Euro-Med Monitor a examiné un document émis par Al-Karama, déclarant que l'activiste Al-Nahhas n'en est pas membre et n'a jamais travaillé avec elle.

En janvier 2021, Al-Nahhas a été emprisonné dans la prison d'Al-Wathba. Lorsque son procès a commencé, il n'a pas été autorisé à engager un avocat, alors que le parquet de la sûreté de l'État des Émirats arabes unis lui en a désigné un.

 

Khalaf al-Nahhas, frère de l'activiste détenu, a déclaré à l'Euro-Med Monitor: "Mon frère nous a informé lors d'un appel téléphonique qu'il avait signé des aveux, sous la torture et la menace d'un retour forcé en Syrie, le condamnant.

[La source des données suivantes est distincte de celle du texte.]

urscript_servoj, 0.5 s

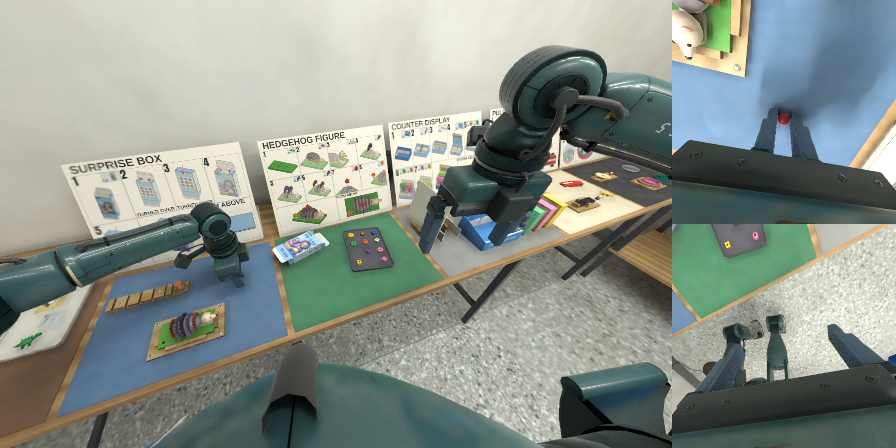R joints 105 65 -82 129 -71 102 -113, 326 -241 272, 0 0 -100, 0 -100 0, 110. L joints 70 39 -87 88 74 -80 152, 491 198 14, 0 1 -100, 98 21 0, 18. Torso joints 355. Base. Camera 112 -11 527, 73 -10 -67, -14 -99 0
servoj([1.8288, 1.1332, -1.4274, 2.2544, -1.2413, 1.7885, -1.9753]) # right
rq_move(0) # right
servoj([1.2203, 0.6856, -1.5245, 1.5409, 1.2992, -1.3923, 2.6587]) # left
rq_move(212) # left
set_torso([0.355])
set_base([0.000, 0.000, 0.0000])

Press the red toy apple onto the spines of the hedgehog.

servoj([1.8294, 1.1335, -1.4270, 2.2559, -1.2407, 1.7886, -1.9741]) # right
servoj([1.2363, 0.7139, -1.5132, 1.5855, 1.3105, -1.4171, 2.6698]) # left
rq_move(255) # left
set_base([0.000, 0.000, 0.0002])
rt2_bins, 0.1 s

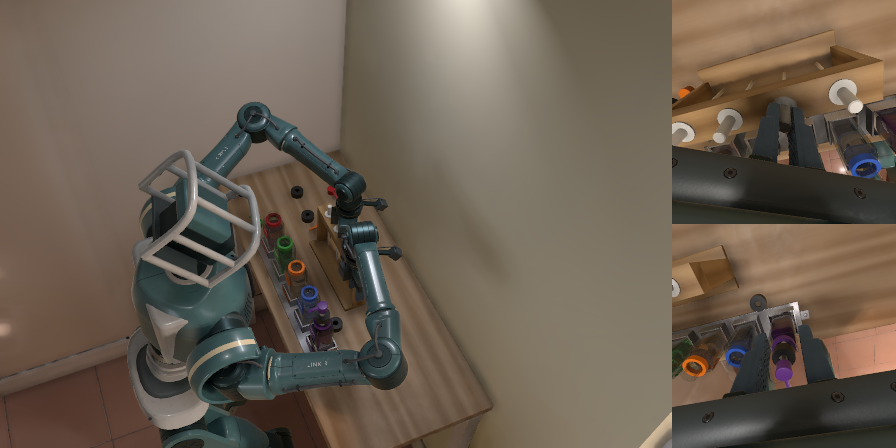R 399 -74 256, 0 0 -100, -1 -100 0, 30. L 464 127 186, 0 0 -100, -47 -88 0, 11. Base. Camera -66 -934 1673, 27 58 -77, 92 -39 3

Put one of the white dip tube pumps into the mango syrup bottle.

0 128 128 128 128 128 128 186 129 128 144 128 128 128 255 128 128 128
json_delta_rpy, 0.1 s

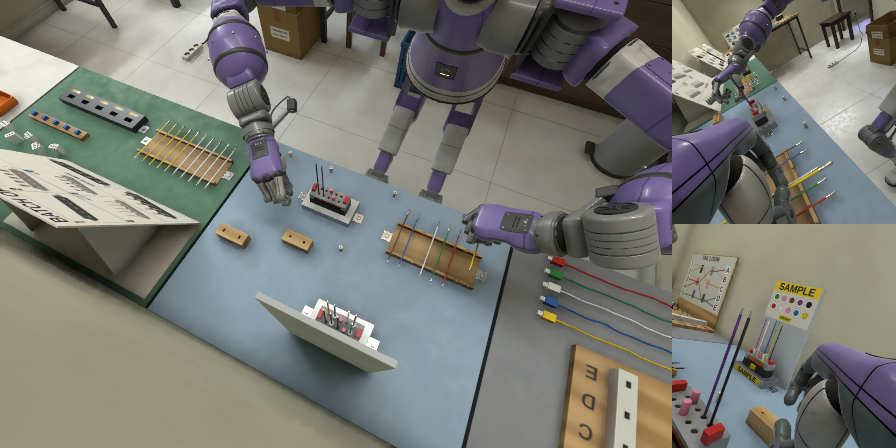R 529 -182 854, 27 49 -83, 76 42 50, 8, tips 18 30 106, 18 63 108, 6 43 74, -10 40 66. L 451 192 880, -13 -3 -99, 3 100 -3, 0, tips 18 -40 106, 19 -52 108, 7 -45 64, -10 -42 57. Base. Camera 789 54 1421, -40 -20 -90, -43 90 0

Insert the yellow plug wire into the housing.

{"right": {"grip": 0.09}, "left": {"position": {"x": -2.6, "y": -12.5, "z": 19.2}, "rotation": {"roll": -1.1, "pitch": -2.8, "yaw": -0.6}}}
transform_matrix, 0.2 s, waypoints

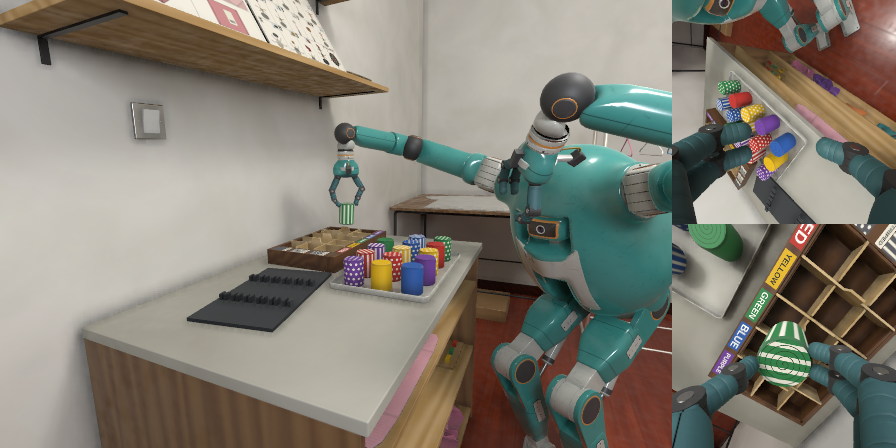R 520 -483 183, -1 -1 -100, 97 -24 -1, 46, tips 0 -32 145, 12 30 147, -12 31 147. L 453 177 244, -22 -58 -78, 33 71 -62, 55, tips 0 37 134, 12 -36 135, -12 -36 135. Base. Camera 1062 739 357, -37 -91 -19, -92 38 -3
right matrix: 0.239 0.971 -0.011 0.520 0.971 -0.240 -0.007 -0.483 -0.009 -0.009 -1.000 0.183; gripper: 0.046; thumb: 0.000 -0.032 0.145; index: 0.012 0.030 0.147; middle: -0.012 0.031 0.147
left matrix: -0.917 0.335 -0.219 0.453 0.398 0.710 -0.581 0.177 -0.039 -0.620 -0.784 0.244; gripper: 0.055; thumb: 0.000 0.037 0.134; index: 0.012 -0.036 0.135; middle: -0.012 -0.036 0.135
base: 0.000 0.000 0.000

Après cet appel, il a été privé de tout contact avec nous pendant une longue période."

 

"L'avocate de mon frère, qui a été désignée par le parquet de la sûreté de l'État, nous a dit lors de sa première conversation avec nous que les charges retenues contre mon frère conduiraient à son emprisonnement pendant 10 ans", a-t-il ajouté. "L'avocate n'a pas rencontré mon frère depuis sa détention jusqu'à son procès, n'a pas présenté les défenses nécessaires pour le disculper et a même refusé de nous informer de l'acte d'accusation et du numéro de l'affaire pénale dans laquelle mon frère est jugé."

 

Il a indiqué que mardi, sa famille a reçu un appel téléphonique du militant détenu, dans lequel il semblait dans un très mauvais état psychologique et leur demandait de l'aider par tous les moyens, mais il était apparemment empêché de parler des détails de sa détention et de son procès.

 

Youssef Salem, chercheur juridique à l'Euro-Med Monitor, a déclaré: "Alors que les autorités émiraties fournissent toutes les facilités pour le travail économique et technique sur leurs terres, elles serrent constamment la vis aux défenseurs des droits de l'homme, et pratiquent de graves violations à leur encontre, notamment la détention arbitraire, la disparition forcée et la déportation.

 

"La peine de 10 ans de prison d'Al-Nahhas est entachée de violations de la loi, depuis sa disparition forcée, en l'empêchant de communiquer avec sa famille, en le forçant à avouer sous la torture et les menaces des actes qu'il n'a pas commis, et en lui refusant de désigner un avocat et d'assister aux séances du tribunal."

 

Le procès d'Al-Nahhas n'a pas respecté les garanties minimales d'un procès équitable, selon la loi émiratie. L'article 4 de la loi de procédure pénale n° 35 de 1992 garantit à l'accusé de désigner un avocat. L'article 160 de la même loi exige la présence de l'accusé en personne aux séances du tribunal, accompagné de son avocat, ce qui n'a pas eu lieu dans le cas de l'activiste Al-Nahhas.

 

Le 25 juin, la Rapporteuse spéciale des Nations unies sur les défenseurs des droits de l'homme, Mary Lawler, ainsi que trois experts des Nations unies, ont envoyé une lettre au gouvernement des Émirats arabes unis pour lui faire part de leurs préoccupations concernant le procès d'Al-Nahhas, sa sécurité et la violation des procédures régulières par les autorités des Émirats arabes unis au cours du procès.

 

Les autorités des EAU devraient fournir des garanties de procès équitable pour l'activiste syrien, notamment en lui permettant de désigner un avocat et d'assister aux séances de son procès ou en le libérant immédiatement si les allégations à son encontre ne sont pas prouvées.

 

Le Groupe de travail des Nations Unies sur la détention arbitraire devrait s'adresser aux autorités émiriennes pour clarifier les mesures légales qu'elles ont prises dans le cas d'Al-Nahhas afin d'examiner tous les détails qui pourraient contribuer à rendre justice à l'activiste syrien.